Parque Patricios is a barrio located on the southern side of Buenos Aires, Argentina belonging to the fourth comuna.

Parque Patricios underwent a transformation during the beginning of the 1900s. The government moved the main slaughterhouse to Mataderos, removed refuse piles and the notorious trash incinerators ("la quema") and the cemetery used during the 1871 yellow fever epidemic, now Parque Ameghino. Parks, a zoo and hospitals were put in their place. Parque Patricios received its name from the park of the same name, designed by Carlos Thays, the French architect who designed many of the most distinctive parks in the north of the city including the Botanical Garden and Bosques de Palermo.
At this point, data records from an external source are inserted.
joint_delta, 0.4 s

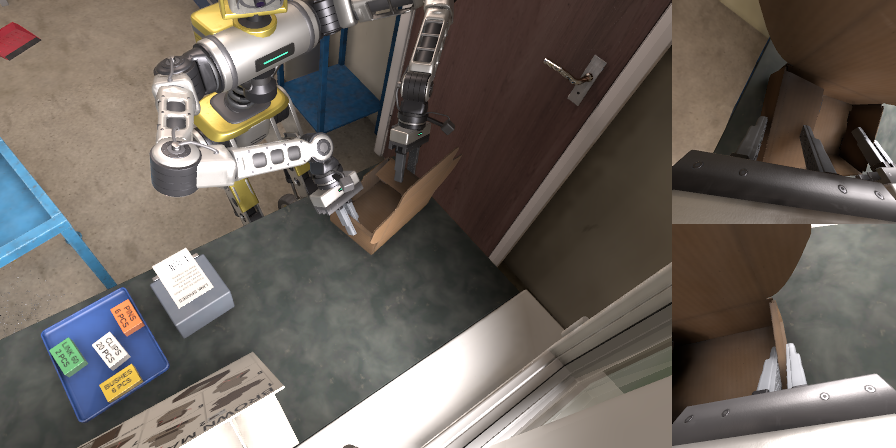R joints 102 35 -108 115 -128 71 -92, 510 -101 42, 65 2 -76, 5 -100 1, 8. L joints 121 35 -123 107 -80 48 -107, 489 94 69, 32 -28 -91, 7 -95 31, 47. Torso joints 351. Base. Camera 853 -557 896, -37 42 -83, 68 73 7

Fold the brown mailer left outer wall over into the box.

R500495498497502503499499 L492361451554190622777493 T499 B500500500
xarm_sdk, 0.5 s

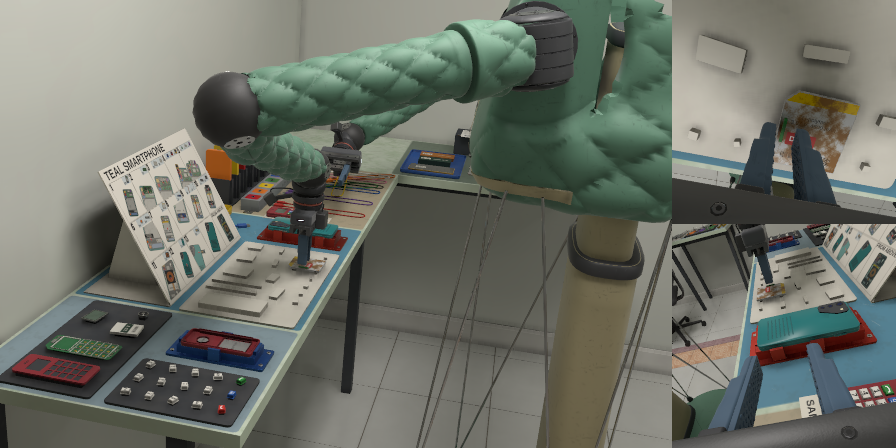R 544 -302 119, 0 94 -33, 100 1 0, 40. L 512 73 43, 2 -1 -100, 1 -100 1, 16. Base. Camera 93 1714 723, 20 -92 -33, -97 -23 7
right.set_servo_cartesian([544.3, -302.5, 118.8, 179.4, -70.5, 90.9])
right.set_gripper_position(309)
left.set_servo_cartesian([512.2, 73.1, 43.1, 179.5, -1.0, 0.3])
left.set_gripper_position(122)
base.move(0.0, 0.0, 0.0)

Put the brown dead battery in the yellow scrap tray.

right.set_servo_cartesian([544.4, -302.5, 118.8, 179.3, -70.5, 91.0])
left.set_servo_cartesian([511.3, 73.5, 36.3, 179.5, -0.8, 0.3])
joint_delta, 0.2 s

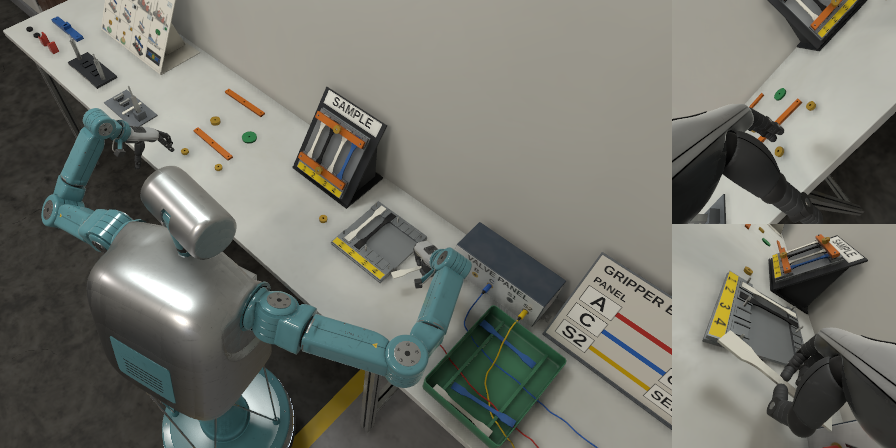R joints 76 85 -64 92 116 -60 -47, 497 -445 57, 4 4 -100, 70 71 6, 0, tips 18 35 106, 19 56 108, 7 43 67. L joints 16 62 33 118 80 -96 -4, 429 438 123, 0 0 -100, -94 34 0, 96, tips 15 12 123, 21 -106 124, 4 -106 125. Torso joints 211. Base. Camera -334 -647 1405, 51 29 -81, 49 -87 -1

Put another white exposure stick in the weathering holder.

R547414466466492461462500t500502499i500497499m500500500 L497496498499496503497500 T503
This barrio features many hospitals which treat patients from all parts of Argentina, as well as the notorious former Caseros Prison. It is also the home of Club Atlético Huracán, a First Division football team, and their stadium Estadio Tomás Adolfo Ducó.
Parque Patricios is bordered by the barrios of Barracas and Nueva Pompeya to the south; Constitución to the east; San Cristóbal to the north; and Boedo to the west.

In more recent years, the area has received connections to Line H of the Buenos Aires Underground, in particular at Parque Patricios station, connecting it to the network for the first time.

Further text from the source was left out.